As they went along, Walrus said to the boy, "Now my son, you must let me know if you hear it thunder, because as soon as it thunders, I must go right under the water." The boy promised to let Walrus know. They had not gone far, when there came a peal of thunder. Walrus said, "My son, I hear thunder." "Oh, no, you are mistaken," said the boy who feared to be drowned, "what you think is thunder is only the noise your body makes going so quickly through the water." Walrus believed the boy and thought he must have been wrong.
Some time later, there came another peal of thunder and this time, Walrus knew he was not mistaken, he was sure it was thunder. He was very angry and said he would drop Aioswé's son there, whether the water was shallow or not. He did so but the lad had duped Walrus with his lies so that he came where the water was very shallow and the boy escaped, but Walrus was killed by lightning before he could reach water deep enough to dive in. This thunderstorm was sent to destroy Walrus by Aioswé's father, who conjured for it. Walrus, on the other hand, was the result of conjuring by his mother, who wished to save her son's life.
When Aioswé's son reached the shore, he started for home, but he had not gone far before he met an old woman, who had been sent as the result of a wish for his safety by his mother (or was a wish for his safety on his mother's part, personified). The old woman instructed the lad how to conduct himself if he ever expected to reach his home and mother again. "Now you have come ashore there is still a lot of trouble for you to go through before you reach home," said she, and she gave him the stuffed skin of an ermine (weasel in white winter coat). "This will be one of your weapons to use to protect yourself," were her words as she tendered him this gift, and she told him what dangers he would encounter and what to do in each case.

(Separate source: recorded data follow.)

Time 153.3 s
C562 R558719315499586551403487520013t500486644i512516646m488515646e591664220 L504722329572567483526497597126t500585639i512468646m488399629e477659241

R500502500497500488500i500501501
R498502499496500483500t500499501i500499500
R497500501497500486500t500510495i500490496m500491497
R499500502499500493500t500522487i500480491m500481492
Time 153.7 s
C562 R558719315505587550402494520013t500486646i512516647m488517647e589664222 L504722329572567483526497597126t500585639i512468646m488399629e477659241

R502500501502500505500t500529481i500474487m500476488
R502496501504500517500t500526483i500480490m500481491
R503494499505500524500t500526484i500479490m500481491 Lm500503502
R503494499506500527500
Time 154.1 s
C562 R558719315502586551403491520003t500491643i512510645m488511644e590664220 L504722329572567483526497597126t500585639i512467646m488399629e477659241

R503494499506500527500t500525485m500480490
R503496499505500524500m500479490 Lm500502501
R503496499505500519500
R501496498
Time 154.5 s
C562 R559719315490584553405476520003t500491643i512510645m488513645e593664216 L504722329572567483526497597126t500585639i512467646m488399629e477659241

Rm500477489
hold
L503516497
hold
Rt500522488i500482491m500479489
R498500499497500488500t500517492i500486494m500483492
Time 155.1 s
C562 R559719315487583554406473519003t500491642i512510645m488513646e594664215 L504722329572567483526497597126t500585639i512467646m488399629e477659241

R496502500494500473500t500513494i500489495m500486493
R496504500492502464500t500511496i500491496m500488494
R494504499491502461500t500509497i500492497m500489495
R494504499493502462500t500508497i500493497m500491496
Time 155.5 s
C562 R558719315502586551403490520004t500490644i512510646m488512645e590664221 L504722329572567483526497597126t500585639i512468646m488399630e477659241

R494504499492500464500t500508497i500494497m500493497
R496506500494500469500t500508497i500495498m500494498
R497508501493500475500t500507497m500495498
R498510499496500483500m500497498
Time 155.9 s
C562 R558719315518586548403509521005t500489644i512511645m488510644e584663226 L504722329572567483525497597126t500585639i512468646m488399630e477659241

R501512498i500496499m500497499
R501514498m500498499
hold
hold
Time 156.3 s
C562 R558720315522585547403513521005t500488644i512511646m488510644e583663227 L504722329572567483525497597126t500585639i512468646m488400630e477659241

Then the son of Aioswé started for his home once more. As he journeyed through the forest he came upon a solitary wigwam inhabited by two old blind hags, who were the result of an adverse conjuration by his father. Both of these old women had sharp bones like) daggers; protruding from the lower arm at the elbow." They were very savage and used to kill everybody they met. When Aioswé's son approached the tent, although the witches could not see him, they knew from their magic powers that he was near. They asked him to come in and sit down, but he was suspicious, for he did not like the looks of their elbows.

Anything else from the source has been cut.